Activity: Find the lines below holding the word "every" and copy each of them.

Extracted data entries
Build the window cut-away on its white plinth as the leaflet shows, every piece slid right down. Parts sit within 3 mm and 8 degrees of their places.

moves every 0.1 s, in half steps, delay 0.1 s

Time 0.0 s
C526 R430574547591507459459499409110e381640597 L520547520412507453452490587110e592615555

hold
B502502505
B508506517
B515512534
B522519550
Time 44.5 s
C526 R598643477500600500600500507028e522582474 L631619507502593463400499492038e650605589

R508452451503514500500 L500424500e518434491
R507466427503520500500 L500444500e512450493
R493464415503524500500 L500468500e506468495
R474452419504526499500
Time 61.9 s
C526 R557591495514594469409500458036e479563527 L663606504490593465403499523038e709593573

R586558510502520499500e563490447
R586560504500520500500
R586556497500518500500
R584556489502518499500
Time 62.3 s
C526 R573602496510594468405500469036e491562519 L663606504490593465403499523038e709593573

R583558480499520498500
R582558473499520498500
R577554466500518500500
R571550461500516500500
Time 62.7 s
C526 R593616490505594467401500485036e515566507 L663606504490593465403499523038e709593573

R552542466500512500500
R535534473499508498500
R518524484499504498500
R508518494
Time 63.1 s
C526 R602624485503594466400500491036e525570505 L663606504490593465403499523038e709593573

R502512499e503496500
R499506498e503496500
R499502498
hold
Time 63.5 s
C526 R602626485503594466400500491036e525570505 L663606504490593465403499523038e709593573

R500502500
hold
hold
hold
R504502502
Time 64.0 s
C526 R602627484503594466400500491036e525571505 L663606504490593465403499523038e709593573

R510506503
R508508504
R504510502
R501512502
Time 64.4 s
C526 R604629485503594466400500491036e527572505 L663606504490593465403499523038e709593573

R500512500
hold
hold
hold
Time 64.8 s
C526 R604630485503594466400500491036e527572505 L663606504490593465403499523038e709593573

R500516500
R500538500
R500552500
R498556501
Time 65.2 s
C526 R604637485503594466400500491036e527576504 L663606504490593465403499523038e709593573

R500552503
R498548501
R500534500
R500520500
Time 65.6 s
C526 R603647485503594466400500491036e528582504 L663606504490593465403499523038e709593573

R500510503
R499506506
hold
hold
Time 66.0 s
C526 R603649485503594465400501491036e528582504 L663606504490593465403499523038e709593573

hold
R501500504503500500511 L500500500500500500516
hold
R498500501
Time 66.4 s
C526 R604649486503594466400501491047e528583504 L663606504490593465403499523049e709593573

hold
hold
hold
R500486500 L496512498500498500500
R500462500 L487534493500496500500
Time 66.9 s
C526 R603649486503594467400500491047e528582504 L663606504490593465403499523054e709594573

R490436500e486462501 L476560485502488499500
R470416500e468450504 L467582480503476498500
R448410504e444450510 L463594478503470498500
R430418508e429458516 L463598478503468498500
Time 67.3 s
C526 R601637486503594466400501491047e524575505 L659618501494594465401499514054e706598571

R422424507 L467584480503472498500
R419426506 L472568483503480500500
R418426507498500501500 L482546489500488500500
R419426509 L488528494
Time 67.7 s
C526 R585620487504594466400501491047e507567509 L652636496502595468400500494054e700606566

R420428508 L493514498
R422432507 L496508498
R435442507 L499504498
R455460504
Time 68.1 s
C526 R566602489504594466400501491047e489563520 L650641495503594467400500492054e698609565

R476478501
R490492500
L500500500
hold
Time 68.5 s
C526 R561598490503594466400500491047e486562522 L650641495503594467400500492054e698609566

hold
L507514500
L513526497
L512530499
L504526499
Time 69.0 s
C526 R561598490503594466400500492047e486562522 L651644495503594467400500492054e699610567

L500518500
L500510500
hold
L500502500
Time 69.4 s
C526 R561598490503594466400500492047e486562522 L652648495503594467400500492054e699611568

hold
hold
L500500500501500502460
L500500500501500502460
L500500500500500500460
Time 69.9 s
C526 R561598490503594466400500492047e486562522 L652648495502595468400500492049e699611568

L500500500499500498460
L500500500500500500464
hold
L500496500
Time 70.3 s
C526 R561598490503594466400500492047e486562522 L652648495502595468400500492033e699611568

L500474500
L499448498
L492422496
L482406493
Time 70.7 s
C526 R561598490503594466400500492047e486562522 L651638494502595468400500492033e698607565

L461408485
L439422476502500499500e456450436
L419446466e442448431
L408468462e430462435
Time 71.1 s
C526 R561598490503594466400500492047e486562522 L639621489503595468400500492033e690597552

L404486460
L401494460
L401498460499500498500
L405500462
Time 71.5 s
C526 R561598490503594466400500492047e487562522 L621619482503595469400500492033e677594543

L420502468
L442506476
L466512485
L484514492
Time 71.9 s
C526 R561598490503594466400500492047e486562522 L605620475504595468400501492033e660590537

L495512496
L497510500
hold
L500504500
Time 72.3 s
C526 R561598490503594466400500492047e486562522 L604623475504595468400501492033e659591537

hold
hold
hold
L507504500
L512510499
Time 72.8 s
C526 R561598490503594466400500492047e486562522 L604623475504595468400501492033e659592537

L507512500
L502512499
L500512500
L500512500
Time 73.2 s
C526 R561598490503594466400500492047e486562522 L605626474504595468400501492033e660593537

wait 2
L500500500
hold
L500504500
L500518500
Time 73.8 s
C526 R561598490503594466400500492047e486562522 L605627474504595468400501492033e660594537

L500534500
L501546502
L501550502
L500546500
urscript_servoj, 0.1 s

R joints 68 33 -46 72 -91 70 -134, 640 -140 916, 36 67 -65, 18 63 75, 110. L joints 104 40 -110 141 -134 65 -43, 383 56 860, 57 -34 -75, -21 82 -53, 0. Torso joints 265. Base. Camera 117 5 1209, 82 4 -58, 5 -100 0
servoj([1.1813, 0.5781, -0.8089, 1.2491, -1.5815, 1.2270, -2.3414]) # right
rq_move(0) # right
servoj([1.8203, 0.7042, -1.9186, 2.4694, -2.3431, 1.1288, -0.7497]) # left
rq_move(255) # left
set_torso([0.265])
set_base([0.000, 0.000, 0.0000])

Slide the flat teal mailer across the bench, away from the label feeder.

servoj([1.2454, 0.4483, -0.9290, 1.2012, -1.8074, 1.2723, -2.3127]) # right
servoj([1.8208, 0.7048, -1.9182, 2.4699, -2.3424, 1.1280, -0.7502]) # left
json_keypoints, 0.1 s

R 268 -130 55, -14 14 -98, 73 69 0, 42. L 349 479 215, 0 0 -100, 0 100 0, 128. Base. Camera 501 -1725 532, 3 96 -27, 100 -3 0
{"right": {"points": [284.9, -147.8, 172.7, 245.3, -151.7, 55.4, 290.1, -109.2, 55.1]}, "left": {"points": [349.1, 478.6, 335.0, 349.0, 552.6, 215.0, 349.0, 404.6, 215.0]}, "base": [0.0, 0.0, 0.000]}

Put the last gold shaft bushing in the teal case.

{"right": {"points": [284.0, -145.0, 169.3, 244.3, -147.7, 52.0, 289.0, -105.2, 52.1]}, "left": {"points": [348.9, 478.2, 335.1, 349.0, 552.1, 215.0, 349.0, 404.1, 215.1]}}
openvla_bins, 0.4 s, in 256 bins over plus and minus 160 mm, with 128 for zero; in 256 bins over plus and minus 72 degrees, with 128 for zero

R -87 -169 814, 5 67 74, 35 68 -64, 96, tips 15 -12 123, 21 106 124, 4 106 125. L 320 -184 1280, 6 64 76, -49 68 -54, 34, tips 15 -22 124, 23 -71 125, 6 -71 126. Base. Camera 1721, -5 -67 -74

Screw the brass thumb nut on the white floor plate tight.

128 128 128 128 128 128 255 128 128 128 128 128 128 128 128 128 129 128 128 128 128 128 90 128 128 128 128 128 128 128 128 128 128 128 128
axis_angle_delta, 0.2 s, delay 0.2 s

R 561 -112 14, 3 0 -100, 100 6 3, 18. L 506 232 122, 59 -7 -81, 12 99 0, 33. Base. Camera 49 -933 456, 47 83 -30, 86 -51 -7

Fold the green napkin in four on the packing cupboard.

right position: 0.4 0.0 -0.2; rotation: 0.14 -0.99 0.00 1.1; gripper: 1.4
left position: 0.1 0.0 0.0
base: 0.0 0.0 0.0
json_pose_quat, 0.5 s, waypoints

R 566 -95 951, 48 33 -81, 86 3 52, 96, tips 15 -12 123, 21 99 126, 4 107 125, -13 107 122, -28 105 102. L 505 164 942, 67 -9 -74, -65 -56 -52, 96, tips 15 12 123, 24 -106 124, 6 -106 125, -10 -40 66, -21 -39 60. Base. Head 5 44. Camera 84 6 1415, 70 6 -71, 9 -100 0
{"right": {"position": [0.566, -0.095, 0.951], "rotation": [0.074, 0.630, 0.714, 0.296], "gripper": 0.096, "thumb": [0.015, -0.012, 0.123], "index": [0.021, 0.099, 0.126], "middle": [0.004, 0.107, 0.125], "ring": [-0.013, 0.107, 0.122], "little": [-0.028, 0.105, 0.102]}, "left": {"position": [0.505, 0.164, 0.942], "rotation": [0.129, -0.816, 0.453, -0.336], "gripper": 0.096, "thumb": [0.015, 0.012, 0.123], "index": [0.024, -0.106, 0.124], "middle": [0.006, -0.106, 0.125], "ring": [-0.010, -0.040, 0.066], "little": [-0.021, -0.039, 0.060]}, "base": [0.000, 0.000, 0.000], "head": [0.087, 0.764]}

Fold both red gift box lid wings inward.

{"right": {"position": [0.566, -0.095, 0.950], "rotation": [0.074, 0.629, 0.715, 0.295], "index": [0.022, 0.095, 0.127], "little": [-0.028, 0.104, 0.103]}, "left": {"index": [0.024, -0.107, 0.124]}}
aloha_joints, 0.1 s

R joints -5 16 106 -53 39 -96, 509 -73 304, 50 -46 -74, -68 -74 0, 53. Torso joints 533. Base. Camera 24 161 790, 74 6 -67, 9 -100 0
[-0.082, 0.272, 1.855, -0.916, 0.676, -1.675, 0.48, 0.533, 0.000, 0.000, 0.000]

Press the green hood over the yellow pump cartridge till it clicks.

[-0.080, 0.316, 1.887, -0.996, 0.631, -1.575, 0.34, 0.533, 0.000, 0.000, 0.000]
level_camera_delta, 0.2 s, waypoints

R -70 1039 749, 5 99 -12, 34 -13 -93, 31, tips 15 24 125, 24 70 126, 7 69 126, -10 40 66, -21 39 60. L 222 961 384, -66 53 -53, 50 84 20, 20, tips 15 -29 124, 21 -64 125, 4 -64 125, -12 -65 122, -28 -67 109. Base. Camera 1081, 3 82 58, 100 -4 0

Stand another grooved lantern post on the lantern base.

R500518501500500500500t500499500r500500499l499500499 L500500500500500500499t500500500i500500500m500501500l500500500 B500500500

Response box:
Build the window cut-away on its white plinth as the leaflet shows, every piece slid right down. Parts sit within 3 mm and 8 degrees of their places.
moves every 0.1 s, in half steps, delay 0.1 s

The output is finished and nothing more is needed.